Prompt B — “now do the next batch”:

Do batch D.

Prompt B works because the rule file, the issue doc, and the session-memory plan all give the agent enough context that I don’t have to re-state the workflow every time. The setup investment pays off the longer the session lasts.

The post-batch roadmap

After the 25 issues closed, I had the agent do a higher-level architectural review and propose a 4-phase optimization roadmap:

  • Phase 1: CI safety net + lint hardening + dep audit.
  • Phase 2: KMS adapter split + CSP prod hardening.
  • Phase 3: Observability (rate limit + structured logging + e2e smoke).
  • Phase 4: Bundle analyzer + verify-proof consolidation + Prettier sweep.
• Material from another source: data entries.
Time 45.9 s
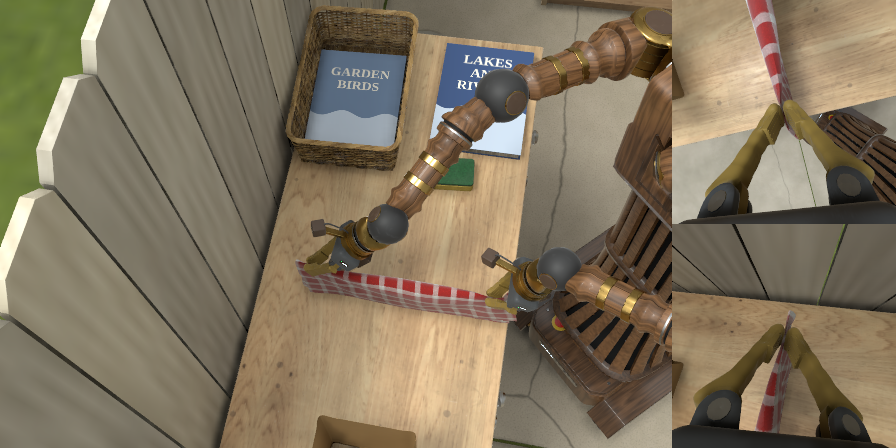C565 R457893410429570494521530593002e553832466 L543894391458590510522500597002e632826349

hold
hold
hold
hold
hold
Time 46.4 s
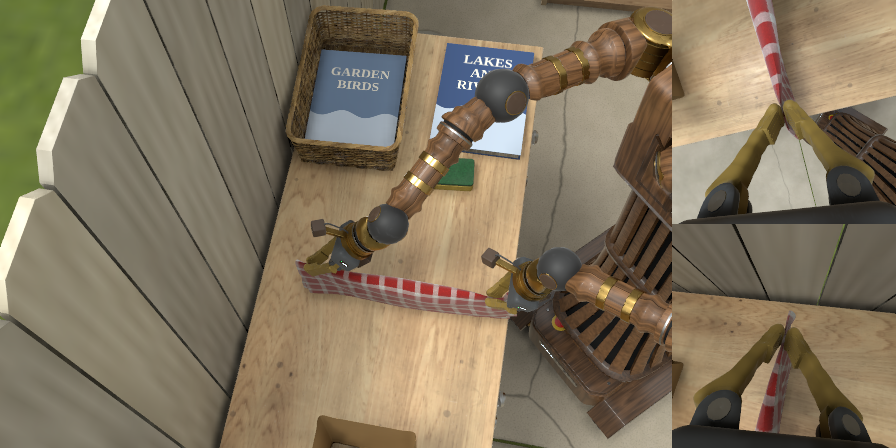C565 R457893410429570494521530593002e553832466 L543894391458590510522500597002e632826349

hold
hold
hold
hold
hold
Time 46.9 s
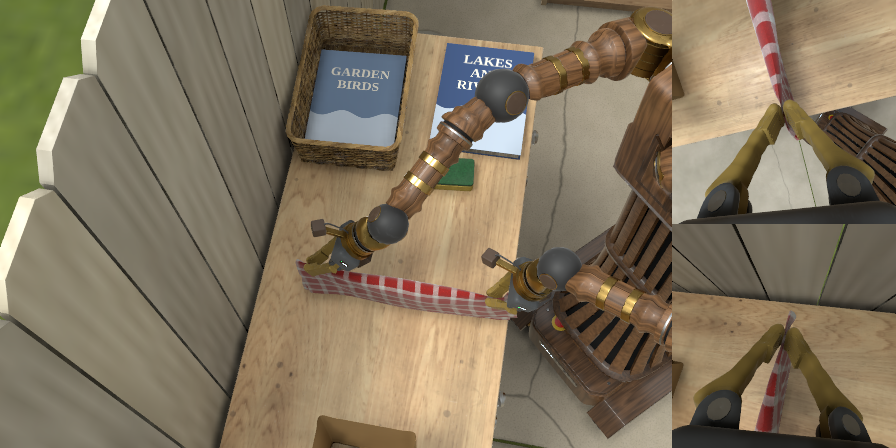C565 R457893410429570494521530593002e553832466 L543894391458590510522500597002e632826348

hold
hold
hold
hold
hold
This was the part I’d been putting off for a year. Having a single agent context that had just read every file in the codebase made the proposal credible enough to act on. I committed to it and shipped Phases 1–4 in four follow-up commits over a couple of days.
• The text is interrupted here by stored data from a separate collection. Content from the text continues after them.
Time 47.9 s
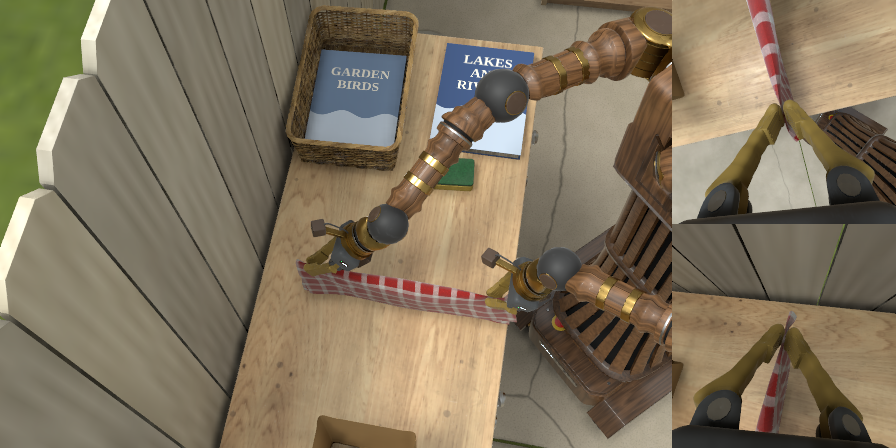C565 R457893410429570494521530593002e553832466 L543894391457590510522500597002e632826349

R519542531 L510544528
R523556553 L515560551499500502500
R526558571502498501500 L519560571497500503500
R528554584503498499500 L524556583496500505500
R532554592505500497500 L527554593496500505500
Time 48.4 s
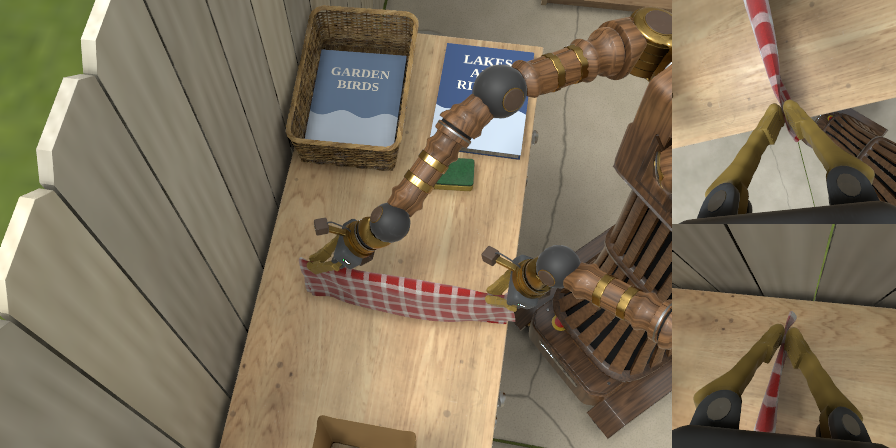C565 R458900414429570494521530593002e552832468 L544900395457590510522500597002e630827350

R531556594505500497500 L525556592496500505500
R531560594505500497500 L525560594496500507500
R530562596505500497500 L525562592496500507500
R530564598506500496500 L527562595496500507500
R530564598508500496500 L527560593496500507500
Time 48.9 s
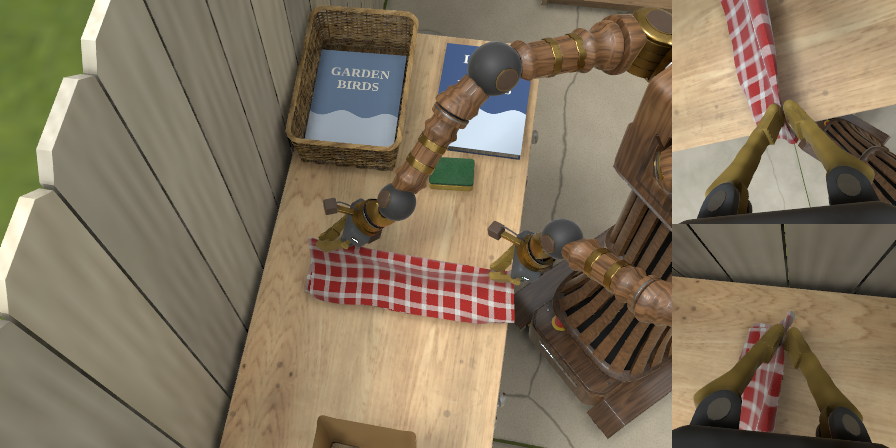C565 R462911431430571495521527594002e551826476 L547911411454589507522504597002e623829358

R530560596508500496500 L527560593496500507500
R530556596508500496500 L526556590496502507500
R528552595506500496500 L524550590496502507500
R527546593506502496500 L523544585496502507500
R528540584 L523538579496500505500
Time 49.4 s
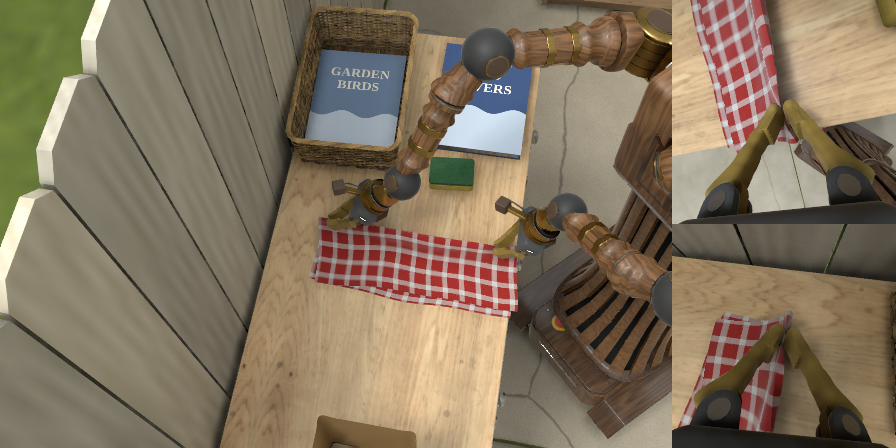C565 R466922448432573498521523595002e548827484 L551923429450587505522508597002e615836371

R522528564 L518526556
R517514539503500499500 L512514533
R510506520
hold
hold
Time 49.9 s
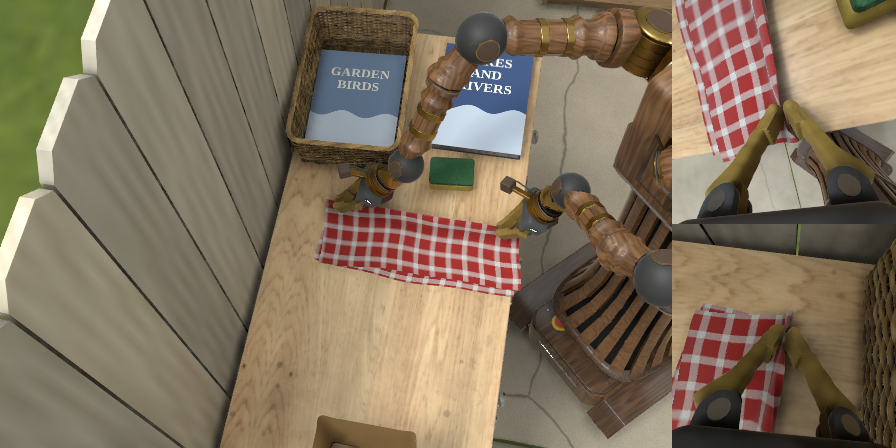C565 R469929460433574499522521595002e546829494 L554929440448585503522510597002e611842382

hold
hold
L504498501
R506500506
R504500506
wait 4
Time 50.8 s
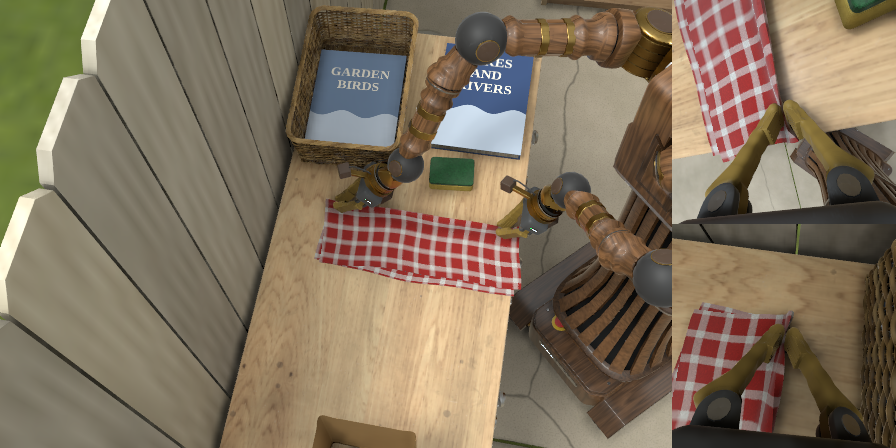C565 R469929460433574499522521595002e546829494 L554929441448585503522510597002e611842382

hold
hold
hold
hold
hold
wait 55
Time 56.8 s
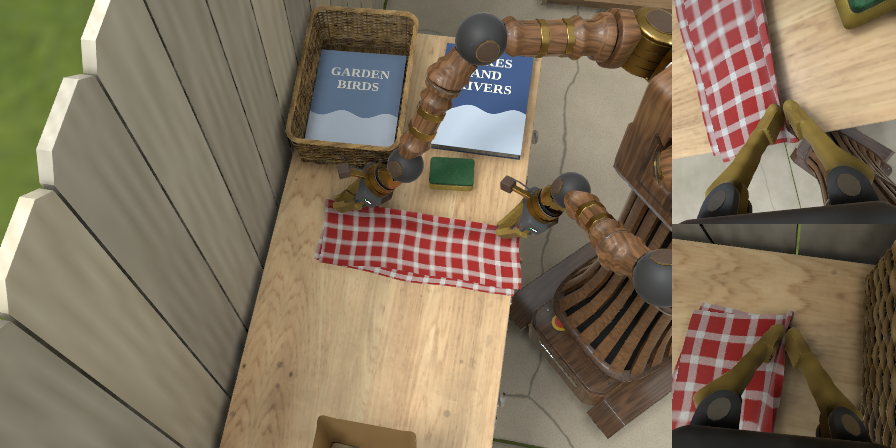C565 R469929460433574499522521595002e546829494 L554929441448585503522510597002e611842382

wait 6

The roadmap commit pattern was the same: batch, verify, commit, push.

What I’d change next time

  • Write the rule file before the first session, not after the first cleanup. I lost the first day fixing patterns I should have prevented up front.
  • Don’t try to estimate the agent’s pace. I kept thinking “this should be one prompt” and was wrong both directions. Some “small” issues turned out to need careful threading through five files; some “big” refactors were already half-done by existing helpers.
  • Use the commit message as a contract. Listing every closed issue in the message makes the next session-summarized instance of the agent (and future you) able to reconstruct what landed without reading the diff.
  • Keep the verify step non-negotiable. “Tests pass” is the cheapest reliability win. The one time I let “I think it’ll be fine” slip through, it wasn’t fine.

The honest summary

LLM agents are good at:

  • Mechanical refactors with explicit acceptance criteria.
  • Wiring up boilerplate (CI workflows, ESLint configs, adapter scaffolds).
  • Holding context across many files for one session.

LLM agents are bad at:

  • Knowing when not to do the work.
  • Resisting the urge to “improve” unrelated code.
  • Picking up nuance from one-line prompts.

The workflow I landed on is the agent does the doing; I do the deciding. The leverage is real. The “do nothing, the AI will figure it out” version isn’t.

The take-away

If you’re a solo developer with a static-review-able codebase and a working test suite, you can probably ship a quarter of mechanical cleanup in a week with an LLM agent. You’ll need: an explicit rule file, an explicit acceptance-criteria-formatted issue doc, and the discipline to make the agent run tests before committing. The leverage is on the order of 3–5x for the right kind of work, and zero for the wrong kind. Knowing which kind you’re looking at is the skill.